O Mercado Livre já utilizava os serviços da Kangu desde o ano passado, mas com a demanda crescente do e-commerce, decidiu por adquirir a startup e incorporar a operação à sua malha logística. Com a aquisição, a Kangu já prevê a expansão no número de pontos de entrega e coleta no Brasil: de 2,6 mil para 3,5 mil até o final de 2021.

A ESTRATÉGIA

A compra da Kangu faz parte de uma estratégia mais ampla do Mercado Livre de ampliar seu alcance geográfico e reduzir o tempo das entregas. Ainda no mês passado, o Mercado Livre anunciou os planos de abrir dois novos centros de distribuição, um na Grande São Paulo e um em Belo Horizonte.

Em uma corrida acirrada por quem entrega mais rápido, o Mercado Livre disputa com outros players do e-commerce pelas entregas mais rápidas do Brasil. Magalu e Nuvemshop são dois concorrentes que já anunciaram investimentos significativos em logística na América Latina.

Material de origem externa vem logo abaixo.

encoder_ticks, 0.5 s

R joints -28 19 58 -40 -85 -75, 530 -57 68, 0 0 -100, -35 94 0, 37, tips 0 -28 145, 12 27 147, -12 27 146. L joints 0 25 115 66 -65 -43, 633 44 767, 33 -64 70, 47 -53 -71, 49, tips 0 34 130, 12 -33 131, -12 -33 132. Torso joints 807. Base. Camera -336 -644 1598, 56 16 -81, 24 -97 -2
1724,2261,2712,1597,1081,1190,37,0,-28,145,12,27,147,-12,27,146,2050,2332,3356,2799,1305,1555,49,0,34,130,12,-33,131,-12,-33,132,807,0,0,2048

A corrida tem motivo: a expectativa é que as vendas online quadrupliquem nos próximos anos, atingindo níveis próximos aos da China – onde quase 50% das vendas totais do varejo vêm do e-commerce.

Além de expandir a rede logística para mais pontos, a Kangu deve ajudar na entrega de encomendas em pontos alternativos, representar novos pontos para coleta que atendam o número crescente de vendedores locais e melhorar a experiência do consumidor com a devolução de pedidos, por exemplo, utilizando os pontos para evitar que os clientes precisem enfrentar filas em agências dos Correios.

POR QUE IMPORTA?

A aquisição é mais uma que demonstra o apetite dos grandes e-commerces nacionais por startups que acelerem sua expansão logística – a aquisição tem como objetivo garantir uma expansão inorgânica rápida, que levaria mais tempo se realizada somente desenvolvendo soluções internas.

Com o crescimento acelerado do e-commerce no Brasil, que começou na pandemia, mas que deve continuar em tendência crescente, várias lacunas e problemas foram evidenciados nas redes de distribuição: desde o tempo de entrega, até a dificuldade para atender regiões mais remotas, lidar com devoluções e competir com outros players por métricas como entregas no mesmo dia e até entregas em um prazo de horas. Nessa briga por eficiência quem sai ganhando – até agora – são os consumidores.